New CBO Estimates Set the Stage for "Doc Fix" Discussions
Following a final rule issued by the Centers for Medicare and Medicaid Services (CMS), CBO has updated its estimate of various "doc fix" policies to replace the Sustainable Growth Rate (SGR) formula. The new estimates show mixed news for policymakers depending on the type of approach they wish to take.
CMS determined that the SGR would cut Medicare physician payments by 21.2 percent in April when the current doc fix expires. Simply freezing physician payments at today's levels would cost $119 billion over ten years, somewhat less than the $131 billion CBO estimated in its August baseline. Providing 0.5 percent annual payment increases, as Congress did for 2014, would cost $140 billion.
Importantly, CBO re-estimated the bipartisan agreement on a permanent SGR replacement at $144 billion, $6 billion more than projected in February – and that estimate included $16 billion of new spending that was passed in the doc fix this past spring, although some of the savings within the SGR replacement bill were used to help offset the temporary fix.
In addition, growing physician payments with the Medicare Economic Index (MEI), which generally grows 2 to 2.5 percent per year, would cost $204 billion.
CBO did not update its estimate of the smaller health extenders that modify certain Medicare payments and Medicaid coverage; those policies were added into a subsequent Senate bill and (along with a few other policies) projected to cost an additional $37 billion. Thus, if lawmakers are to take up a permanent physician payment bill in the lame duck, it could cost anywhere between $120 billion and $180 billion. Our PREP Plan, which proposes specific offsets for a doc fix, assumes a cost of $170 billion.
|Ten-Year Cost of Doc Fix Options|
|New Score||Old Score|
|Permanent Freeze||$119 billion||$131 billion|
|Permanent 0.5% Payment Increases||$140 billion||$136 billion*|
|Permanent MEI Payment Increases||$204 billion||$225 billion*|
|Bipartisan SGR Replacement||$144 billion||$138 billion*|
|Freeze Through 2015||$14 billion||N/A|
|0.5% Payment Increase Through 2015||$13 billion||N/A|
|MEI Payment Increase Through 2015||$13 billion||N/A|
*Scores are as made at the time, not accounting for subsequent doc fixes.

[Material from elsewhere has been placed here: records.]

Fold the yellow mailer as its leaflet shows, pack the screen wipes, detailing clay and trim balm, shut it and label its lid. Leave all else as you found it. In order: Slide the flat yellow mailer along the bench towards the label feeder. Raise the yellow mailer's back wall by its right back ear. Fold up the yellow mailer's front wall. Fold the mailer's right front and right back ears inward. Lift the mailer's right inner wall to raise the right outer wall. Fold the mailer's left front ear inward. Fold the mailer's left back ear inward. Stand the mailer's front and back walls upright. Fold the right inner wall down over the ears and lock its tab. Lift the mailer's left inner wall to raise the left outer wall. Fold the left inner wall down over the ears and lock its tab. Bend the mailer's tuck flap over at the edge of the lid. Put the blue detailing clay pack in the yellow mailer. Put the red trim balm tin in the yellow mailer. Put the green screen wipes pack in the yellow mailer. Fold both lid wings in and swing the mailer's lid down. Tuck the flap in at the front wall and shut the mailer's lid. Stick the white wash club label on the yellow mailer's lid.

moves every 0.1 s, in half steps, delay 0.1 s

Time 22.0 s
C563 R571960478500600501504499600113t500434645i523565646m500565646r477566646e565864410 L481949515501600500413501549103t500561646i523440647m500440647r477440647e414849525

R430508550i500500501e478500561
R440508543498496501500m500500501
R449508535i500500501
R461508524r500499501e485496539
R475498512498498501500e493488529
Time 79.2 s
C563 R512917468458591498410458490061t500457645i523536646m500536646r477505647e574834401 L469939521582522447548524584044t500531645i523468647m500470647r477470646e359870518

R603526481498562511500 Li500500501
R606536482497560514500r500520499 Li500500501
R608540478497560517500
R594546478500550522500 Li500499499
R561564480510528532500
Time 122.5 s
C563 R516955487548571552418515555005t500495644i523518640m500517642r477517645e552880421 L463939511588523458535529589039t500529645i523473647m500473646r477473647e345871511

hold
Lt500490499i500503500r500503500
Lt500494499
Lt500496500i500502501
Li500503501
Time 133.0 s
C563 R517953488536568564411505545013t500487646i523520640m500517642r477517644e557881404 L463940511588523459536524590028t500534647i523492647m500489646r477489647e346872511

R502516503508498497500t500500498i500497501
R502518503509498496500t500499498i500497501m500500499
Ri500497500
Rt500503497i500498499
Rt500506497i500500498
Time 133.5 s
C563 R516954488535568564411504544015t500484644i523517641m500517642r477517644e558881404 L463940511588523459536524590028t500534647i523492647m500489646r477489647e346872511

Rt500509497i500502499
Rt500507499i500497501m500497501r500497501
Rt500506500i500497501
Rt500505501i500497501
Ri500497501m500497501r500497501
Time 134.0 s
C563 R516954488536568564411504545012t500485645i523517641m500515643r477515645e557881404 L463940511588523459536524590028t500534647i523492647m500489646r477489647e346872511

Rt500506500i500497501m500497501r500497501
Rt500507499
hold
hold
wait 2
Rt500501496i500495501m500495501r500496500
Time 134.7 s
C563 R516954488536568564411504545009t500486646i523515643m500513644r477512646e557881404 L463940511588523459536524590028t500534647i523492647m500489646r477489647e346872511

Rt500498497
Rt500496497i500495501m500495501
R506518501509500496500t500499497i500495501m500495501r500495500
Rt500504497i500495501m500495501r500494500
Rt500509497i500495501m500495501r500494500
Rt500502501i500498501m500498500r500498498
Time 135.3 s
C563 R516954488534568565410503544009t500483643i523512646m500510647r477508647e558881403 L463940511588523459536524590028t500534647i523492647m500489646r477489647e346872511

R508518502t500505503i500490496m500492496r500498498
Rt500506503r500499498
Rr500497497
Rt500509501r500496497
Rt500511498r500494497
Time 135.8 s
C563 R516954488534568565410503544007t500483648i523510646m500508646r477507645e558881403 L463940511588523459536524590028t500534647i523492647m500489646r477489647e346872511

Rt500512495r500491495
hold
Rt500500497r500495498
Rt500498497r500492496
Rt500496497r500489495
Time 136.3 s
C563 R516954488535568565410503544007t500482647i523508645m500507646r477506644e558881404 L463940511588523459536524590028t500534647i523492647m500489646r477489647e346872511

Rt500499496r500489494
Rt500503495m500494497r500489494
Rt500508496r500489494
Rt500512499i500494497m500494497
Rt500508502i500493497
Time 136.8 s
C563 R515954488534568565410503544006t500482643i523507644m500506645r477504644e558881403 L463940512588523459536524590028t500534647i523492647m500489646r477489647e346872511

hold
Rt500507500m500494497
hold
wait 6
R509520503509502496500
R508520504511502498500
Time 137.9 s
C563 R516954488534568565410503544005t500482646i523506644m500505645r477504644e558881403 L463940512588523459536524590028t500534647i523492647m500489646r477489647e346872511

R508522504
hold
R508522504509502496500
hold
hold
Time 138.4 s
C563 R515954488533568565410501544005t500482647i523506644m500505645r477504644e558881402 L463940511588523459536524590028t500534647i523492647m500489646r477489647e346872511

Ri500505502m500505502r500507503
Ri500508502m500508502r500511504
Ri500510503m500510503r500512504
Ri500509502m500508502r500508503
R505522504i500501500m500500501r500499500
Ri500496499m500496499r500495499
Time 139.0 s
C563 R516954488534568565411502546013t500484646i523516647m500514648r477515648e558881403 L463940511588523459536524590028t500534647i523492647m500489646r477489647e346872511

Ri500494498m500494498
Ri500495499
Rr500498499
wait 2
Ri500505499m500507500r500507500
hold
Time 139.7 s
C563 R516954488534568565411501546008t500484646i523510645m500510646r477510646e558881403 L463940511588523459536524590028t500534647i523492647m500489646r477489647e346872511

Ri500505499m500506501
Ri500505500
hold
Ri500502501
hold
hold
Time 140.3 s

If policymakers do not replace the SGR before April, they could continue to enact "doc fixes" temporarily halting SGR cuts. A payment freeze through the end of 2015 would cost just under $14 billion, while going through 2016 would cost $32 billion. Interestingly, the temporary fixes show that the scheduled SGR cuts continue to shrink in size over the next few years, a reflection of the Medicare slowdown. In contrast to the history of doc fixes during the 2000s, when each delay would result in the cut growing, the SGR cut has shrunk from 27 percent in 2012 and 2013 to 24 percent in 2014 and 21 percent next year. A freeze for 2015 would set up a cut of "only" 17 percent for 2016, and a two-year freeze would cue up a cut of 14 percent in 2017. The near halving of the SGR cut is a pretty remarkable turnaround, although it is not expected to maintain this downward trend.
CBO's new estimates set the stage for what lawmakers choose to do in the lame duck. If they go for a permanent fix, they'll have a $145 or $185 billion cost to offset. Otherwise, they would break with the longstanding precedent of paying for SGR fixes and further add to an already unsustainable debt. As our PREP Plan shows, there are plenty of health care offsets available to replace the SGR and remain deficit-neutral.